5. Assurance drone : couverture et obligations légales
L'assurance responsabilité civile est obligatoire pour tout drone, même en catégorie ouverte (art. L. 6111-1 du Code des transports). Pour obtenir l'autorisation de vol avec drone, vous devez fournir une attestation d'assurance valide.
5.1 Montants minimaux en 2026
Pour les drones de moins de 25 kg : 1 500 000 € par sinistre. Au-delà : 3 000 000 €. Les assureurs exigent désormais une clause « vol en conformité réglementaire » : tout vol sans autorisation entraîne une exclusion de garantie.
5.2 Assurance et catégorie spécifique
Les opérateurs en catégorie spécifique doivent souscrire une couverture étendue incluant les dommages aux tiers au sol et en vol. Depuis 2026, la DGAC peut demander une copie du contrat d'assurance à tout moment.

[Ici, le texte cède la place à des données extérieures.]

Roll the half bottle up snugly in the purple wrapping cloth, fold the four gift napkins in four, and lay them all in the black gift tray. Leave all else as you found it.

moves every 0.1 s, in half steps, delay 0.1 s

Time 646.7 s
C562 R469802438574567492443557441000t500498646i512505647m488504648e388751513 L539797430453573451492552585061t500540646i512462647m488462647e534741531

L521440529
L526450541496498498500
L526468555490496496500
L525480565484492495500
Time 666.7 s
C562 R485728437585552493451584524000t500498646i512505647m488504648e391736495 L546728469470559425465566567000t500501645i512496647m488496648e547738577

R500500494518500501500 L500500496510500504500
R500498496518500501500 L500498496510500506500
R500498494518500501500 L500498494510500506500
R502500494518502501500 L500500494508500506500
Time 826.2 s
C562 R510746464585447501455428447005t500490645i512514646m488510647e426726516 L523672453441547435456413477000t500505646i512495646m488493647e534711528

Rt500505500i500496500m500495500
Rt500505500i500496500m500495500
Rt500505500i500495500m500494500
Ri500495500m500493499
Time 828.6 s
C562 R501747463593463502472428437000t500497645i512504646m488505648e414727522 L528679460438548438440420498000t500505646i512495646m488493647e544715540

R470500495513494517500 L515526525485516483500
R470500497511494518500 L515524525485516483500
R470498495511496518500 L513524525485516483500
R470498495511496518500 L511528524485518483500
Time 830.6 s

« Un opérateur a vu son autorisation suspendue car son assurance ne couvrait pas les vols BVLOS. La jurisprudence (Tribunal de commerce de Marseille, 18 avril 2026) a rappelé que l'assurance doit être adaptée à l'opération déclarée. »
6. Sanctions et jurisprudence 2026 : que risquez-vous ?
Voler sans autorisation de vol avec drone expose à des sanctions pénales et administratives. En 2026, les contrôles se sont intensifiés (drones anti-drones, patrouilles DGAC).
6.1 Sanctions pénales
Amende de 75 000 € et jusqu'à 6 mois d'emprisonnement pour exploitation sans autorisation (art. L. 6214-2 du Code des transports). En cas de récidive, l'amende peut atteindre 150 000 €.
6.2 Sanctions administratives
Suspension ou retrait de l'autorisation, interdiction de vol, confiscation du drone. La DGAC peut publier les sanctions sur son site (liste noire des opérateurs).
6.3 Jurisprudence récente (2026)
- Tribunal de Paris, 12 mars 2026 : condamnation pour vol en catégorie ouverte sans marquage CE (amende 10 000 €).
- Cour d'appel de Lyon, 26 janvier 2026 : rejet de la demande d'autorisation pour SORA incomplet.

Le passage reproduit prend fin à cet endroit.